If Niko Kovac has one thing going for him, it's that Bayern is back in the Bundesliga title hunt after appearing to have little chance of catching Dortmund earlier this winter. BVB's slump coupled with Bayern's return to form, at least domestically, has given the first-year manager a lifeline, but the listlessness with which Bayern exited the Champions League won't sit well in a boardroom hell-bent on European domination. It sounds like it's not sitting well in the dressing room, either. 

Robert Lewandowski didn't mince his words after Wednesday's elimination, criticizing the tactics with with Kovac deployed Bayern in both legs. Based on the outcome, you could hardly blame him.

"In both games I think we played too defensive," Lewandowski said. "We didn’t try to push forward to create situations–in the first game and today.

“We didn’t risk much, we were playing at home it was our game, but that’s why I think Liverpool beat us. We were playing too deep, we didn’t take risks, I don’t know why.

“We tried to push Liverpool but offensively sometimes it was two against four players and that’s why we didn’t do much.”

Amid all of this, Bayern has already begun building for the future. Arjen Robben and Frank Ribery won't be around for long and the defense and forwards are aging and getting beyond their prime, but the club is stockpiling young talent to usher in a new era of dominance. The big question is: who will be the manager that oversees it?

PSG

PSG will win Ligue 1 again, and it might take another domestic cup this season, too. Hooray.

The club's only aim at this juncture is winning in Europe, and yet it has followed three straight Champions League quarterfinal exits with two straight last-16 ousters, leaving its ownership likely flummoxed at what to do next after spending hundreds of millions to craft a winner. A common theme in the last two seasons is that Neymar was injured. He missed the 2018 last-16 ouster at the hands of Real Madrid (the luck of the draw!) and then this season's exit vs. Manchester United.

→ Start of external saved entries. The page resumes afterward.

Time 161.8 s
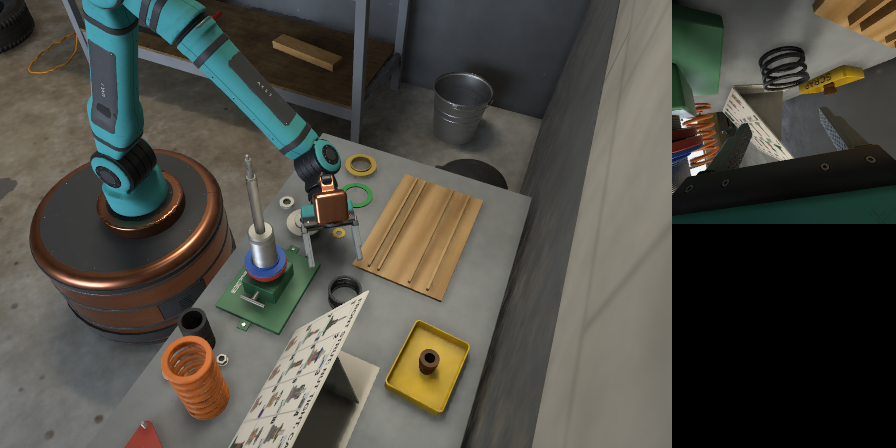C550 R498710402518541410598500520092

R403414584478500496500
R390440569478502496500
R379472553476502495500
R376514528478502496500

VAR's influential role also had a huge say in this season's misfortune. The club can run out whatever excuses it would like, and to an extent, manager Thomas Tuchel has. He called it an "accident" instead of fully taking accountability for letting a Man United side missing 10 first-team players and featuring novice teenagers as late-game substitutes go into Paris and walk out as victors.

Still, drastic changes shouldn't be expected. Chairman Nasser Al-Khelaifi maintains that Neymar and Mbappe will not be sold. Even if Neymar were to go, the club has shown it's arguably more balanced and more cohesive without his individual brilliance. Goalkeeper Alphonse Areola probably should've started in place of Gianluigi Buffon (it's so painful to say), and should be the choice going forward. Defensively, it's probably time to consider a long-term replacement for the aging Thiago Silva.

There's little PSG can do to get better, week-in and week-out competition in Ligue 1, but it can refine its own squad and have Tuchel mold it more so that the inconsistent showings (poor vs. Liverpool at Anfield, excellent in Paris; excellent vs. Man United at Old Trafford, poor at home) become less of a theme and more of a way of the past. Good fortune in the draw and less controversy by way of VAR couldn't hurt, either.